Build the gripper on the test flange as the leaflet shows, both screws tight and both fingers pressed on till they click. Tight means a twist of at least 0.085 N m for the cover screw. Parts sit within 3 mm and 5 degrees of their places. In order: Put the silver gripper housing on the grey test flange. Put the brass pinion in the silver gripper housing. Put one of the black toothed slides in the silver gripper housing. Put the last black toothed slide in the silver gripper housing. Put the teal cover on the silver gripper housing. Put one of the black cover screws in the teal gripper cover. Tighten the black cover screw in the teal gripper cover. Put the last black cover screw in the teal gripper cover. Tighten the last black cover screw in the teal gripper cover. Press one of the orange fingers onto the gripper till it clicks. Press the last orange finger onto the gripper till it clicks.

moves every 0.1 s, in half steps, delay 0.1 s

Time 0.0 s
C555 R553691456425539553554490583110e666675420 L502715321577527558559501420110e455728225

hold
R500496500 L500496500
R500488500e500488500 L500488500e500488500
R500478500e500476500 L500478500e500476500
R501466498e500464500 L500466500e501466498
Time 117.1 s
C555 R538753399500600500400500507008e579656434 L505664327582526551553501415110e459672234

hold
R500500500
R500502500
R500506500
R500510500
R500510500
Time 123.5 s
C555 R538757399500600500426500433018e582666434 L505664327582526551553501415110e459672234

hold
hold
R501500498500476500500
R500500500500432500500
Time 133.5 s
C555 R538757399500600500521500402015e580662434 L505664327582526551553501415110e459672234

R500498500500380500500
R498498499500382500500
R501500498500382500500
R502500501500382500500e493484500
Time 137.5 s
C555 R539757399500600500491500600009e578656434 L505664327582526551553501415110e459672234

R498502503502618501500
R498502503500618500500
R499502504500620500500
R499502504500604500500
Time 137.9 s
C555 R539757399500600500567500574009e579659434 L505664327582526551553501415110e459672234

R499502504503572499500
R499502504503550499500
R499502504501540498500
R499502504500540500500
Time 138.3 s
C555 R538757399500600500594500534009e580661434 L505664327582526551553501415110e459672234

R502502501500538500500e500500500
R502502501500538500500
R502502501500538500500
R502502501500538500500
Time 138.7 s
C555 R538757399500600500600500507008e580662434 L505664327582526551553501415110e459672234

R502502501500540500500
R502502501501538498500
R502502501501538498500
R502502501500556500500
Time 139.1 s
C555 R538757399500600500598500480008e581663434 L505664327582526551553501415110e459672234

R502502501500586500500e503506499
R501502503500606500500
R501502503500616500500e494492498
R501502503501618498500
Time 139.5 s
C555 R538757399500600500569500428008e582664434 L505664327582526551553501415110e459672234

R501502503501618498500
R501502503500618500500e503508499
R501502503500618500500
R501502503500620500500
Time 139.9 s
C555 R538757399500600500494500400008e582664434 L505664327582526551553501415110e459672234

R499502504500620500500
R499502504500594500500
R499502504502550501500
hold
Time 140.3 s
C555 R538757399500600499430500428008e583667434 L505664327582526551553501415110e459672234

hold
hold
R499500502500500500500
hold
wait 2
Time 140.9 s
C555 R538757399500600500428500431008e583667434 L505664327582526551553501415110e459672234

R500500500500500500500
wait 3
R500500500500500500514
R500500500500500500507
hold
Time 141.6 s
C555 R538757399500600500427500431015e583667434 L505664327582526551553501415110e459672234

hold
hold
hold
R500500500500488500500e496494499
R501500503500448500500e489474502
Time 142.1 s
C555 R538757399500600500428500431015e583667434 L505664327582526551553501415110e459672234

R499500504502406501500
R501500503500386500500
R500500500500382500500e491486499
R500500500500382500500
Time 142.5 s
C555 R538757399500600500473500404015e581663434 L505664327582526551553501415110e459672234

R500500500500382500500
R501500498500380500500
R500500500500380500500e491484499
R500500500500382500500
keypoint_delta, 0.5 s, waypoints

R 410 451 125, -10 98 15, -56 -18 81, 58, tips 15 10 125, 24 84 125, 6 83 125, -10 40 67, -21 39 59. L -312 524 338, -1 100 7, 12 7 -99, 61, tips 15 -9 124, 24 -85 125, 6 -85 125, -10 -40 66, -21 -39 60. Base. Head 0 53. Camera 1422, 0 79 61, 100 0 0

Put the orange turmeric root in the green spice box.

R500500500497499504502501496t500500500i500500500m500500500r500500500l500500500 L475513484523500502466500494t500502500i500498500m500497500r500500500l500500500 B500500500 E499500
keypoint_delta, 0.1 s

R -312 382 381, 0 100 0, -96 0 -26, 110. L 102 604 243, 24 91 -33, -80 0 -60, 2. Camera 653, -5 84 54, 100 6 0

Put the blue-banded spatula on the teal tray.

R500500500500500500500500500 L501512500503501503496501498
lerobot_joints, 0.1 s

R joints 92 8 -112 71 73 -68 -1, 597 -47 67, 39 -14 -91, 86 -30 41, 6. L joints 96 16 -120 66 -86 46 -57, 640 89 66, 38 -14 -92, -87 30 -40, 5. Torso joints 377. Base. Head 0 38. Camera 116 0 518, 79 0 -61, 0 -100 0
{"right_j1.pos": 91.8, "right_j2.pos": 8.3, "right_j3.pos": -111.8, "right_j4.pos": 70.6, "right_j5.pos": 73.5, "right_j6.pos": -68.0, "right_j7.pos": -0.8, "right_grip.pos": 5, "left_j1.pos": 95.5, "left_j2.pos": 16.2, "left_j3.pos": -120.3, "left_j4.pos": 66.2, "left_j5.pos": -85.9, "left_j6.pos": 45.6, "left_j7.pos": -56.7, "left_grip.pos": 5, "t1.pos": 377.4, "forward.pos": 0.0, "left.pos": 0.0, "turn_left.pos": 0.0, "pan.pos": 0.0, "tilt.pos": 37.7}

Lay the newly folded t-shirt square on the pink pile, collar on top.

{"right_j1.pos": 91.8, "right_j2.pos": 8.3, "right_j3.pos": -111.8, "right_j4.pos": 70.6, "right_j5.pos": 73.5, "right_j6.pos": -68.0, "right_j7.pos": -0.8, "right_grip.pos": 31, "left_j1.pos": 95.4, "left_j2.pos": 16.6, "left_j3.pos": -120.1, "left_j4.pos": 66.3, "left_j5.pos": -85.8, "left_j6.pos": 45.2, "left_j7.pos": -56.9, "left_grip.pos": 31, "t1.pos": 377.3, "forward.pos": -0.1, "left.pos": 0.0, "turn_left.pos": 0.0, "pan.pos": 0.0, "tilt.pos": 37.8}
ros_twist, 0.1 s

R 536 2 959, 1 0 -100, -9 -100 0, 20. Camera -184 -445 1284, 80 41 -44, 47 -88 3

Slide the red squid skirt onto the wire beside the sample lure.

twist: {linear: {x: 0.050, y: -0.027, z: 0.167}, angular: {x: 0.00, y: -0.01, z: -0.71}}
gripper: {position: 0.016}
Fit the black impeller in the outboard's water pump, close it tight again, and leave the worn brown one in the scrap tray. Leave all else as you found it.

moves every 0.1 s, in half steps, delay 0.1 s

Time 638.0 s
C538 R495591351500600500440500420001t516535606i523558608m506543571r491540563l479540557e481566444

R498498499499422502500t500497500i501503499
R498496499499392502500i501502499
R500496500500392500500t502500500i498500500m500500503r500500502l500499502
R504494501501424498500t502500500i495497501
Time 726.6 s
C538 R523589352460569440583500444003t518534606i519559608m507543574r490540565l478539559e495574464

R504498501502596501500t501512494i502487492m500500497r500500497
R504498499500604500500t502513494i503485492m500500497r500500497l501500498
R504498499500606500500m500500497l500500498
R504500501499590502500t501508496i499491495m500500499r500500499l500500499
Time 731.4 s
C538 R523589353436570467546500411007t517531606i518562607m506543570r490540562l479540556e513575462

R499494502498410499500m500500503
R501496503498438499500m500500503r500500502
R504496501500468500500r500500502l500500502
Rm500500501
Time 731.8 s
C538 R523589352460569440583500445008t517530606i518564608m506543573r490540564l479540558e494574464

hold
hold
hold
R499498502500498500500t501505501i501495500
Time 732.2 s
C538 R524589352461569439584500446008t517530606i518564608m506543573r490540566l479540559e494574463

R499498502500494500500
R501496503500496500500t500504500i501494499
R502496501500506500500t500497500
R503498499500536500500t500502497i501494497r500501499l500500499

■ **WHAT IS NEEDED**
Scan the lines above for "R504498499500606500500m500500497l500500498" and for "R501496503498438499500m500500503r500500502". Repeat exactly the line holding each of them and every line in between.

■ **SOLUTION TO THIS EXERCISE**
R504498499500606500500m500500497l500500498
R504500501499590502500t501508496i499491495m500500499r500500499l500500499
Time 731.4 s
C538 R523589353436570467546500411007t517531606i518562607m506543570r490540562l479540556e513575462

R499494502498410499500m500500503
R501496503498438499500m500500503r500500502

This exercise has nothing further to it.